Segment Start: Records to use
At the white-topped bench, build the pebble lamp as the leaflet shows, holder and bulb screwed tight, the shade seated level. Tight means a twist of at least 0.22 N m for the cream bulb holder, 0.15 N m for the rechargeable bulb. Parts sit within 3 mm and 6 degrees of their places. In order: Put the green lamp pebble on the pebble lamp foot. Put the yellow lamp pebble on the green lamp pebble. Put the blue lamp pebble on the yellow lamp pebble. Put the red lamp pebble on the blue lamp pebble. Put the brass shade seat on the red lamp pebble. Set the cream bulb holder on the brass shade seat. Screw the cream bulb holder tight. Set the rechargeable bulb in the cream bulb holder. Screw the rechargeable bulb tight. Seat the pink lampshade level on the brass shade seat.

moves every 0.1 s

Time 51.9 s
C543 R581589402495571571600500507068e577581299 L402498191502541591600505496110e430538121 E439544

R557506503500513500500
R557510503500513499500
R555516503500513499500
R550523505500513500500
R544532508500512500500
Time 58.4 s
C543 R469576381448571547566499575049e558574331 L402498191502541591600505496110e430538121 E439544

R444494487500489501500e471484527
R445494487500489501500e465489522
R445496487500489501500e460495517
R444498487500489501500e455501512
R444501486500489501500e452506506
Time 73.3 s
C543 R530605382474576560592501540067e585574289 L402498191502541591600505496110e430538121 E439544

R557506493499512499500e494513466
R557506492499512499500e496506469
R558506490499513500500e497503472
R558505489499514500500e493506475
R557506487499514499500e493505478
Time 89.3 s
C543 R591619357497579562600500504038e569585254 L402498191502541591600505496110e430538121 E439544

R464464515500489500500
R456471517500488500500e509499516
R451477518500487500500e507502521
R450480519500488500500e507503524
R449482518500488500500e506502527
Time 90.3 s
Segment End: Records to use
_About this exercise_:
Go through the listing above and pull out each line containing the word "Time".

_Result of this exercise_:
Time 51.9 s
Time 58.4 s
Time 73.3 s
Time 89.3 s
Time 90.3 s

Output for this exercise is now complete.